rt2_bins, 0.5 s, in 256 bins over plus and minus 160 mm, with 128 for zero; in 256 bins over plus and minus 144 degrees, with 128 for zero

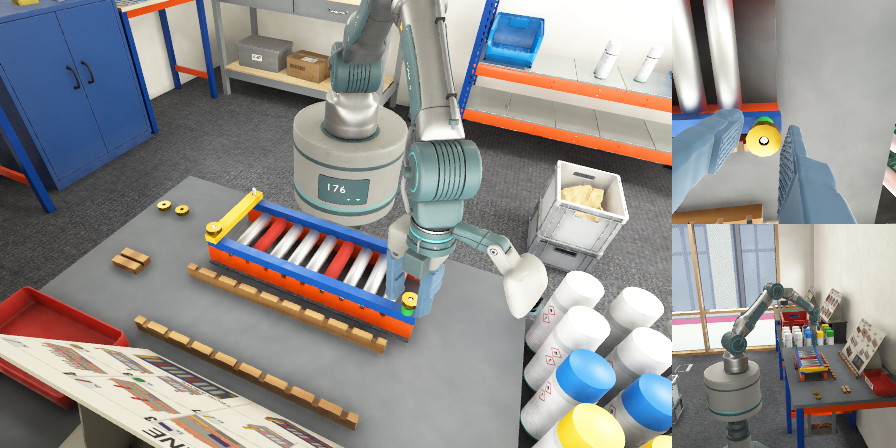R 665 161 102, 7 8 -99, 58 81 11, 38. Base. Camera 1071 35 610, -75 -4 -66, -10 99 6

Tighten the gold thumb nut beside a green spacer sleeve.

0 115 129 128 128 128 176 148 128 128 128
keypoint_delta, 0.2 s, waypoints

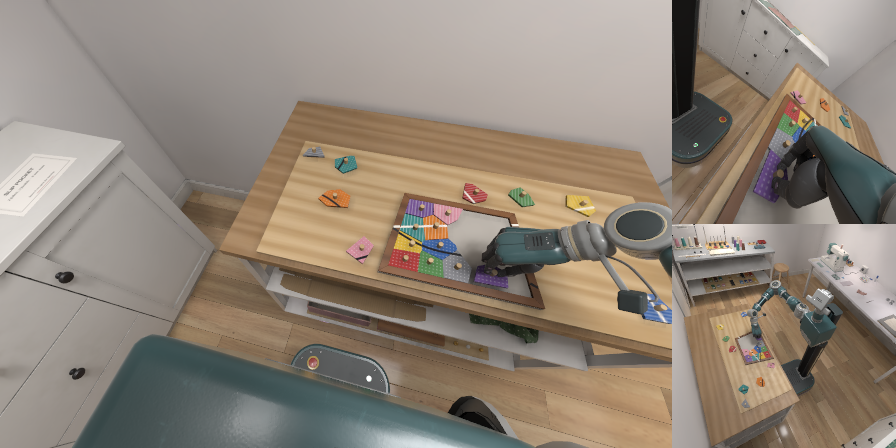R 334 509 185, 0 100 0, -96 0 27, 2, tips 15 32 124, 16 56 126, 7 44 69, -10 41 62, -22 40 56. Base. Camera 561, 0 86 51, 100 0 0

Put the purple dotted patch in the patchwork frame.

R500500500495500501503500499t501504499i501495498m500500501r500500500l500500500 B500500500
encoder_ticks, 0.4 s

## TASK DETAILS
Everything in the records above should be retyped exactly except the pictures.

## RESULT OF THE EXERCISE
rt2_bins, 0.5 s, in 256 bins over plus and minus 160 mm, with 128 for zero; in 256 bins over plus and minus 144 degrees, with 128 for zero

R 665 161 102, 7 8 -99, 58 81 11, 38. Base. Camera 1071 35 610, -75 -4 -66, -10 99 6

Tighten the gold thumb nut beside a green spacer sleeve.

0 115 129 128 128 128 176 148 128 128 128
keypoint_delta, 0.2 s, waypoints

R 334 509 185, 0 100 0, -96 0 27, 2, tips 15 32 124, 16 56 126, 7 44 69, -10 41 62, -22 40 56. Base. Camera 561, 0 86 51, 100 0 0

Put the purple dotted patch in the patchwork frame.

R500500500495500501503500499t501504499i501495498m500500501r500500500l500500500 B500500500
encoder_ticks, 0.4 s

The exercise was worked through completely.